The New Convertible Notes will bear interest at a rate of 5.00% per year, payable semiannually in arrears on February 15 and August 15 of each year, beginning on February 15, 2020, and will be convertible into cash, shares of Assertio’s common stock or a combination of cash and shares of Assertio’s common stock, at Assertio’s election, at an initial conversion rate of 323.5198 shares of Assertio’s common stock per $1,000 principal amount of New Convertible Notes, which is equivalent to an initial conversion price of approximately $3.09 per share of Assertio’s common stock. The New Convertible Notes will mature on August 15, 2024, unless earlier converted or repurchased in accordance with their terms prior to such date.

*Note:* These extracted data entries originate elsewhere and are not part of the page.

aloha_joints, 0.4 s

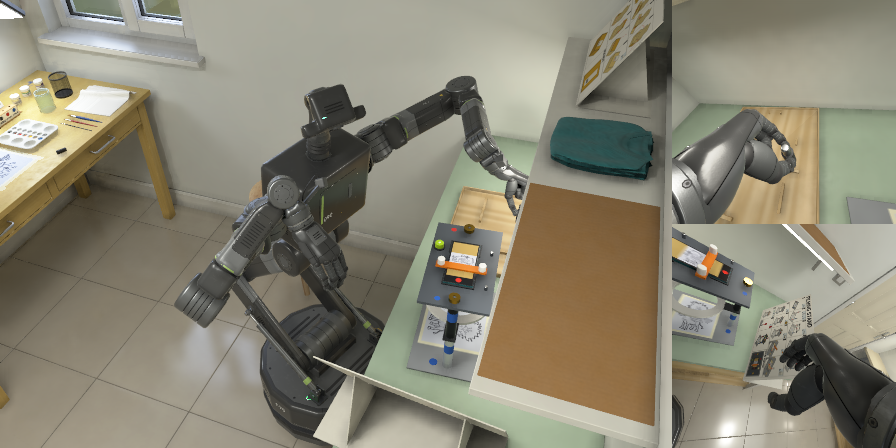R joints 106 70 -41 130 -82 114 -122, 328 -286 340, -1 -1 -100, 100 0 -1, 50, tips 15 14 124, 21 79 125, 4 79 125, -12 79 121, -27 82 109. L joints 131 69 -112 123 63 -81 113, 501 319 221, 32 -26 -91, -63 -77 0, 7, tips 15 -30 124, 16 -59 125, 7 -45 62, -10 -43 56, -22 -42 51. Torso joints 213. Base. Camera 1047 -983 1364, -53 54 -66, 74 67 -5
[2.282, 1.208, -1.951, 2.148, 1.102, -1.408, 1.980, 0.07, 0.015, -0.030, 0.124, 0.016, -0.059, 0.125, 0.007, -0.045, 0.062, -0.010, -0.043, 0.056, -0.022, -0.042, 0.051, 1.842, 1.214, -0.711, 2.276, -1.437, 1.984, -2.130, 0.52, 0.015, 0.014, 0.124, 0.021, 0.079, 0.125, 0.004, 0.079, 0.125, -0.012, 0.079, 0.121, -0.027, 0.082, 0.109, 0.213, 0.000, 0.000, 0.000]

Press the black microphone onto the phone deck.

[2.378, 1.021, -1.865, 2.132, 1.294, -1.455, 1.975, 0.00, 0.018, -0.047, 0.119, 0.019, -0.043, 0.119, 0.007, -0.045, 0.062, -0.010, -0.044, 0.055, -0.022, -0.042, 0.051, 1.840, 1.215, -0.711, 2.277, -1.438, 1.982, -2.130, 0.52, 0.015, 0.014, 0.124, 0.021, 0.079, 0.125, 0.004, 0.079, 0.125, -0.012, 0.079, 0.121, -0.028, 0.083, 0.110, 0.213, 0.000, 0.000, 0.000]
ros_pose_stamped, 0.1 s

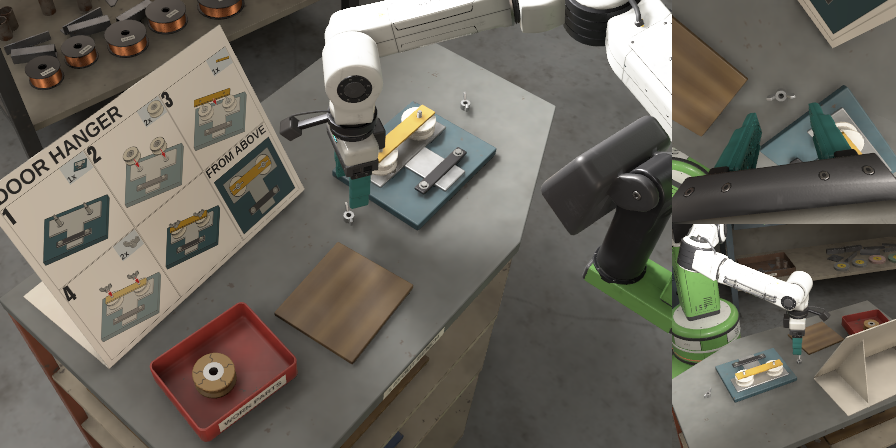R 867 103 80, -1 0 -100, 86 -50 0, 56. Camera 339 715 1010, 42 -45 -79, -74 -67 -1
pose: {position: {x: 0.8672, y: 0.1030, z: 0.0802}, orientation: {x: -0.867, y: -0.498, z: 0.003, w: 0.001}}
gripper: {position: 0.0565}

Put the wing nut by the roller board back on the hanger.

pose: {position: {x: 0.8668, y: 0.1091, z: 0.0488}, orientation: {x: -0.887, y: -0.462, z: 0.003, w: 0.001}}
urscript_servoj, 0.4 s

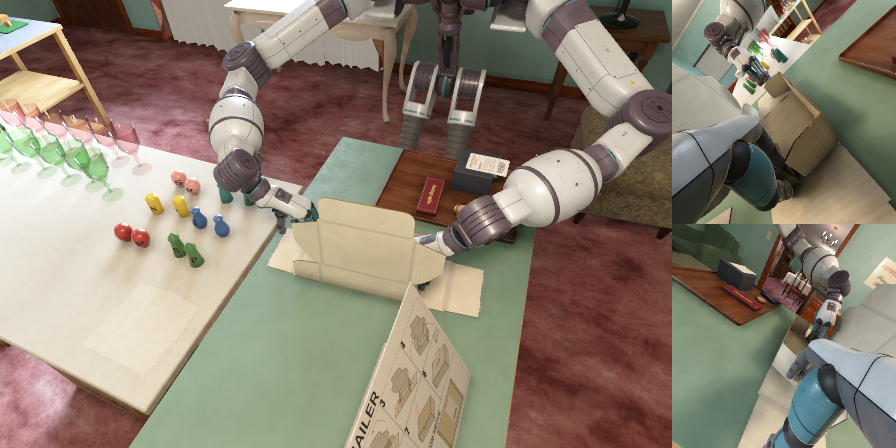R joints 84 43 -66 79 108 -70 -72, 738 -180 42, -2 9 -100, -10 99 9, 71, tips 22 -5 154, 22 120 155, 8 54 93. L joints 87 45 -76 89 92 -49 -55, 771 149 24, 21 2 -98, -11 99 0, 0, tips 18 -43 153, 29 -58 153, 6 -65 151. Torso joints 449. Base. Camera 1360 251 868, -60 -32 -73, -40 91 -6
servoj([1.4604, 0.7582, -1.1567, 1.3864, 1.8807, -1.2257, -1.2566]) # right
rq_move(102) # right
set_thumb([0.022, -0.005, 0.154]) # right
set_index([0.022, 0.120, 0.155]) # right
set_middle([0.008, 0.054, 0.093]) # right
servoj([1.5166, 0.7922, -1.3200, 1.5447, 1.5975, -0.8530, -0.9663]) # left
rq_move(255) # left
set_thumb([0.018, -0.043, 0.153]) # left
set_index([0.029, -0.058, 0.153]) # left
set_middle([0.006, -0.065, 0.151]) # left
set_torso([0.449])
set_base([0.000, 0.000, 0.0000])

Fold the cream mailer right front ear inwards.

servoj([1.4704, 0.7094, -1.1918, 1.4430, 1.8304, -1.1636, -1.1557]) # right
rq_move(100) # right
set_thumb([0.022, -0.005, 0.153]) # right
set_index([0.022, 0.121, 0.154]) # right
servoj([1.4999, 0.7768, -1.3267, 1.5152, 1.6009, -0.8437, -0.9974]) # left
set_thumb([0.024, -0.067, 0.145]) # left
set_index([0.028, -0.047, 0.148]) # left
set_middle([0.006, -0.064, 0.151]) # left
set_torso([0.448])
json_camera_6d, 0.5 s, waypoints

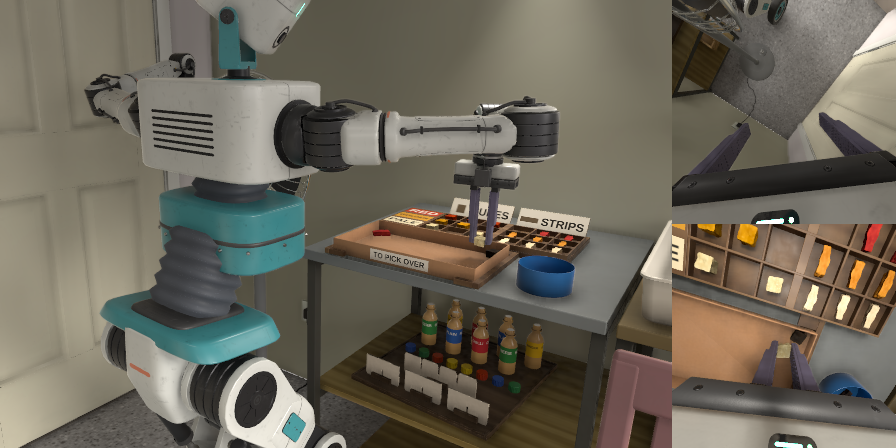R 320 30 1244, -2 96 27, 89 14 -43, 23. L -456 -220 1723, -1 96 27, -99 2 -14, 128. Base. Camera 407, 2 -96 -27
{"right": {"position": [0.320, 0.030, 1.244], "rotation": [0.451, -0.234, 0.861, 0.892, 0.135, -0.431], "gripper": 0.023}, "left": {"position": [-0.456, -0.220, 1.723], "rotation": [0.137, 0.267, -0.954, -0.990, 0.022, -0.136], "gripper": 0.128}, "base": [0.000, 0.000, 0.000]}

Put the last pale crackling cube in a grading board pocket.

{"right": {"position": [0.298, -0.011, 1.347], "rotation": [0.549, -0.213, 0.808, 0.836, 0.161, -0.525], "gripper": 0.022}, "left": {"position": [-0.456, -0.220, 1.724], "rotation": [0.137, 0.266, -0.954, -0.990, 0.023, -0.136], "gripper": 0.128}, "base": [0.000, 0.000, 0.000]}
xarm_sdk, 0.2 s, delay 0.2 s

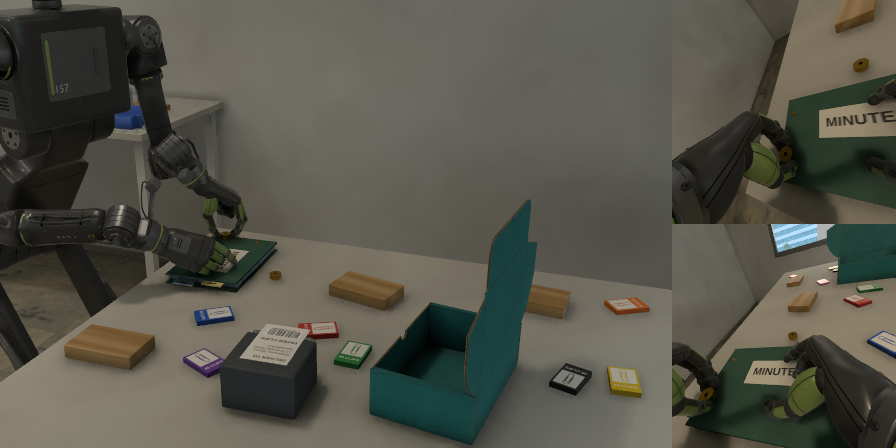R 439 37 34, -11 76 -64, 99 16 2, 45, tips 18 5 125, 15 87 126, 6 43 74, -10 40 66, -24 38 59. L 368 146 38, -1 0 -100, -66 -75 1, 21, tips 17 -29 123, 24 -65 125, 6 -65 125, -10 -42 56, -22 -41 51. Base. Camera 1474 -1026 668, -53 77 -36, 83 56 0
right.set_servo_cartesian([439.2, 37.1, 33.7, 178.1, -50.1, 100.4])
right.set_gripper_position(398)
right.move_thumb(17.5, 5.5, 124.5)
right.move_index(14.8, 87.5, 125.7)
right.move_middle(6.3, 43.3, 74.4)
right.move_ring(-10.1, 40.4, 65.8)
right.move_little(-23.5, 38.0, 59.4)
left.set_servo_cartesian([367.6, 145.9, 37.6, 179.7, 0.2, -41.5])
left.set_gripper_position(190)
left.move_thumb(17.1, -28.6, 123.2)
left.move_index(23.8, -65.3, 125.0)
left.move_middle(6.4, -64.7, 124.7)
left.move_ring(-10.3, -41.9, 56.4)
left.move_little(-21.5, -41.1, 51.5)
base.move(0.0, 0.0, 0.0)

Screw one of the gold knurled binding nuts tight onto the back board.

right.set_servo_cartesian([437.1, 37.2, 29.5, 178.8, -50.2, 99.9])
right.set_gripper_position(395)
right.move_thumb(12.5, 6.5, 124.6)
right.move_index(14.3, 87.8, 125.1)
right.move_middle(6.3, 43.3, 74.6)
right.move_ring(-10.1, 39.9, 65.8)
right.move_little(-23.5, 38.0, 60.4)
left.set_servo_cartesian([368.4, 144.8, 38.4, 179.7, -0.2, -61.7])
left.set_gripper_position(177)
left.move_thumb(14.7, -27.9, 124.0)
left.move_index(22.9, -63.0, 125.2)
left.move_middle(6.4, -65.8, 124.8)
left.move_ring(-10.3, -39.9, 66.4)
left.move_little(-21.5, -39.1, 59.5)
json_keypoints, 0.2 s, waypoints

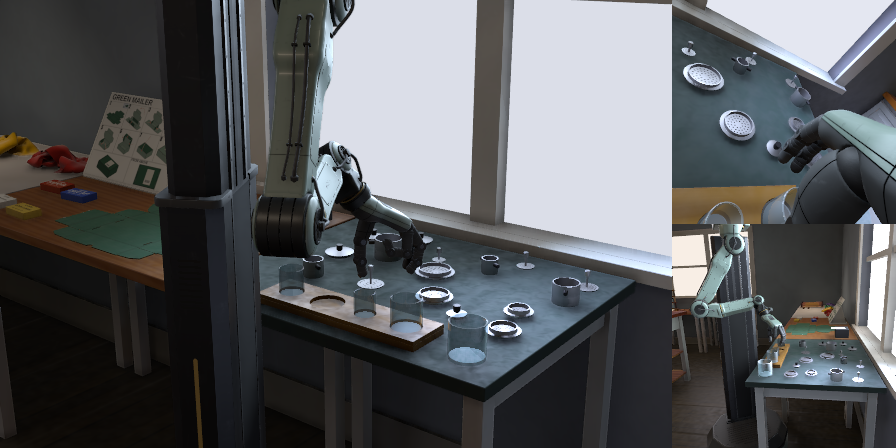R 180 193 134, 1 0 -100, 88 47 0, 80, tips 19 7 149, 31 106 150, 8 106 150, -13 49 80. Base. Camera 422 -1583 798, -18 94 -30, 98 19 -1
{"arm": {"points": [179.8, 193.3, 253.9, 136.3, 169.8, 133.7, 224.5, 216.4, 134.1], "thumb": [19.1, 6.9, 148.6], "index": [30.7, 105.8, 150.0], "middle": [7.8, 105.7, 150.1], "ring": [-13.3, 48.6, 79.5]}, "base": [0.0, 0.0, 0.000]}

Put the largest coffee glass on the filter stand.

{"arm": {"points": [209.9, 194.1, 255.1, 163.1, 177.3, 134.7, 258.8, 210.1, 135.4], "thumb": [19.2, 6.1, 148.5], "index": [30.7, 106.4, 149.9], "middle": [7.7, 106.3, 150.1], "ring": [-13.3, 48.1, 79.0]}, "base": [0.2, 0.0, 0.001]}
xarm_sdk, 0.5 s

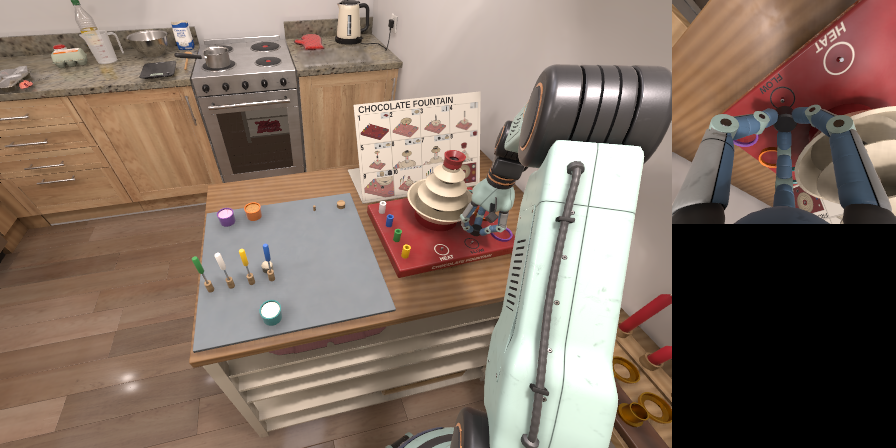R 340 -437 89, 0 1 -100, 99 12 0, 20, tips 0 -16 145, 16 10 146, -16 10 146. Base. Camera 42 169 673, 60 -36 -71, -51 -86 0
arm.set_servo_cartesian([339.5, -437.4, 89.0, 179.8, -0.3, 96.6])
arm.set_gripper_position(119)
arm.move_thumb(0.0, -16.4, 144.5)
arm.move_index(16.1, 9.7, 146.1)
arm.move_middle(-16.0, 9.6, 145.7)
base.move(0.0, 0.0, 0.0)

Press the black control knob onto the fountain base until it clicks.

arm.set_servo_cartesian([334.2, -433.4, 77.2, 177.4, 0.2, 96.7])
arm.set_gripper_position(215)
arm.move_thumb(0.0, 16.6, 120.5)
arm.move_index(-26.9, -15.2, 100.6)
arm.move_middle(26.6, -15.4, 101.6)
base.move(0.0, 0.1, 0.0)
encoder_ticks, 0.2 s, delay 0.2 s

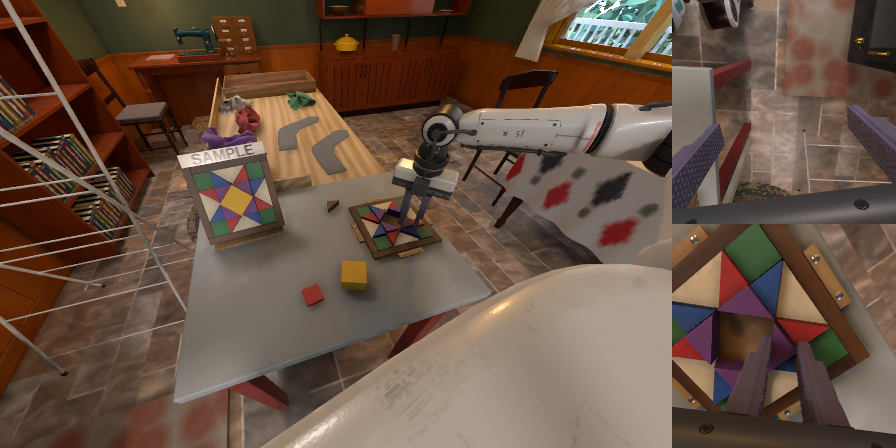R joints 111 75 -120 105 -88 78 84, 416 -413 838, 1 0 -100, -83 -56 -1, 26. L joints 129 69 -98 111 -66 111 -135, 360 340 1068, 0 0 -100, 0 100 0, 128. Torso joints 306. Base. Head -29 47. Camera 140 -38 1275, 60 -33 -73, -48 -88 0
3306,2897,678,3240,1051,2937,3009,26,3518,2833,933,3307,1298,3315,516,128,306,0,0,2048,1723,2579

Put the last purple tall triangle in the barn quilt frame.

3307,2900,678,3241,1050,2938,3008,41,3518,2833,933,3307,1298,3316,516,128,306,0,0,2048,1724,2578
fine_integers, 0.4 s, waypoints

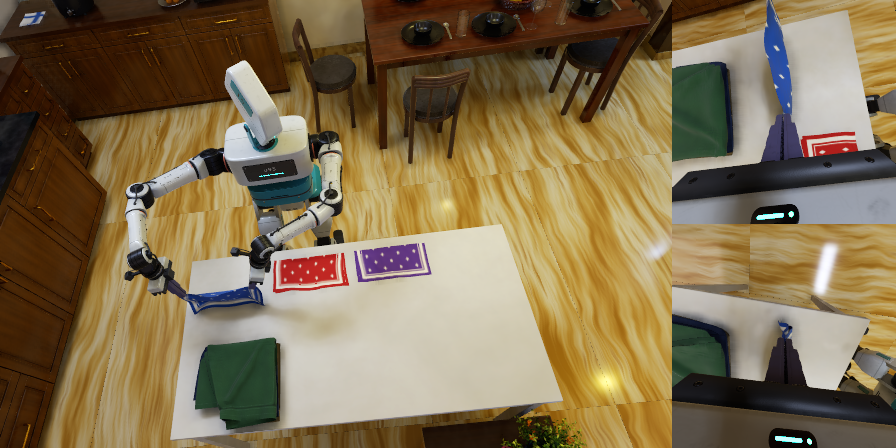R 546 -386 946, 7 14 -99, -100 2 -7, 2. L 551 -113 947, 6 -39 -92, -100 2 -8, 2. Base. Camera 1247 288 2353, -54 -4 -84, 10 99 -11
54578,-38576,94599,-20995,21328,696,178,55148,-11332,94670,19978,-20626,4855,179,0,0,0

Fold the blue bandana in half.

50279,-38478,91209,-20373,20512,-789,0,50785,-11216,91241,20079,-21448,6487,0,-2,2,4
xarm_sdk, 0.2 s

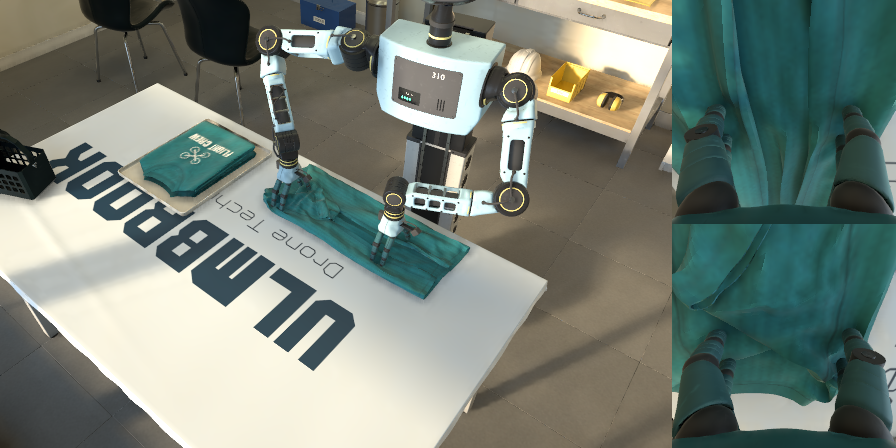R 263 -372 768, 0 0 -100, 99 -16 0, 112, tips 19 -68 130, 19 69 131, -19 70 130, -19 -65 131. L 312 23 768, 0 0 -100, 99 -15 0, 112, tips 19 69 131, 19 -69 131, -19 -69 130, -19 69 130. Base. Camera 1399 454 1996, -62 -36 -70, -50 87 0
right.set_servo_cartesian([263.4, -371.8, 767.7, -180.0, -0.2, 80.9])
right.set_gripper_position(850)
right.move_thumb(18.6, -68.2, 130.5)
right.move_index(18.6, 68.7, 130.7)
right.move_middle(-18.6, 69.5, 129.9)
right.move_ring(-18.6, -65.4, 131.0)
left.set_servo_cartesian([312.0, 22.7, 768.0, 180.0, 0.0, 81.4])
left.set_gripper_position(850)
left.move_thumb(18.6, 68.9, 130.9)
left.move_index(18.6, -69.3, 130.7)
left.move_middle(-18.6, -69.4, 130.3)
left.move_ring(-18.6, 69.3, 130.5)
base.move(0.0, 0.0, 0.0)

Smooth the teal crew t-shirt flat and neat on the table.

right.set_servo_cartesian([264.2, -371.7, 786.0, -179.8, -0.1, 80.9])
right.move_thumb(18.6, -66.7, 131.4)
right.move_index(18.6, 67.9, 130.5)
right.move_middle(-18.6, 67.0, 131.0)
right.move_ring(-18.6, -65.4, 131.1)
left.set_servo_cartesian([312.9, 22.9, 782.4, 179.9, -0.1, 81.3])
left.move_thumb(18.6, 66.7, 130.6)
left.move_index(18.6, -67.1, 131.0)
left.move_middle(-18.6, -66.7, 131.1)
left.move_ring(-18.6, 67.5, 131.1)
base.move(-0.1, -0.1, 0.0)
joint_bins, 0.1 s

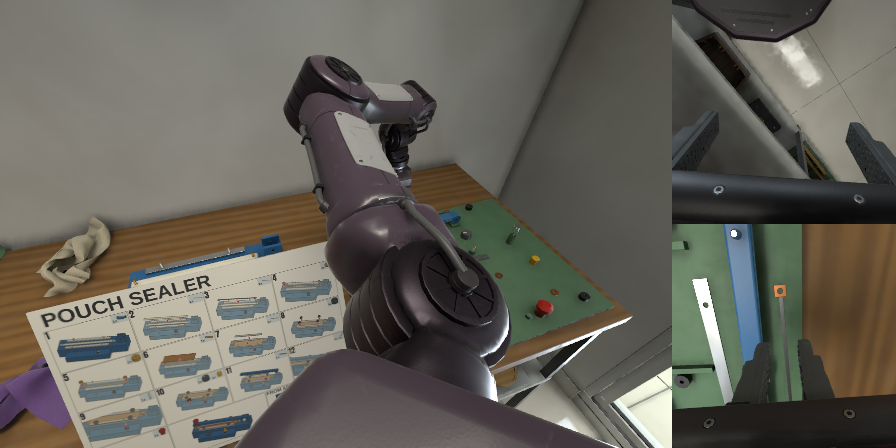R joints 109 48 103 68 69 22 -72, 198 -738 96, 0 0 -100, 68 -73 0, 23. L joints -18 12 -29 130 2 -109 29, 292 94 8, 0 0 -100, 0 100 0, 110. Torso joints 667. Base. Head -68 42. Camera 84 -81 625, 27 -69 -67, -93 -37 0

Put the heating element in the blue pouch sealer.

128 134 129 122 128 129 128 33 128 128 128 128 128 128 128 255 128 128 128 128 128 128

Assertio also entered into an amendment to its senior secured credit agreement to facilitate the convertible note exchange transactions.
SunTrust Robinson Humphrey, Inc. acted as Sole Exchange Agent and Financial Advisor to Assertio in connection with the transactions and Gibson, Dunn & Crutcher acted as legal counsel to Assertio.
This news release shall not constitute an offer to sell or the solicitation of an offer to buy, nor shall there be any sale of these securities in any state or jurisdiction in which such offer, solicitation or sale would be unlawful prior to registration or qualification under the securities laws of any such state or jurisdiction.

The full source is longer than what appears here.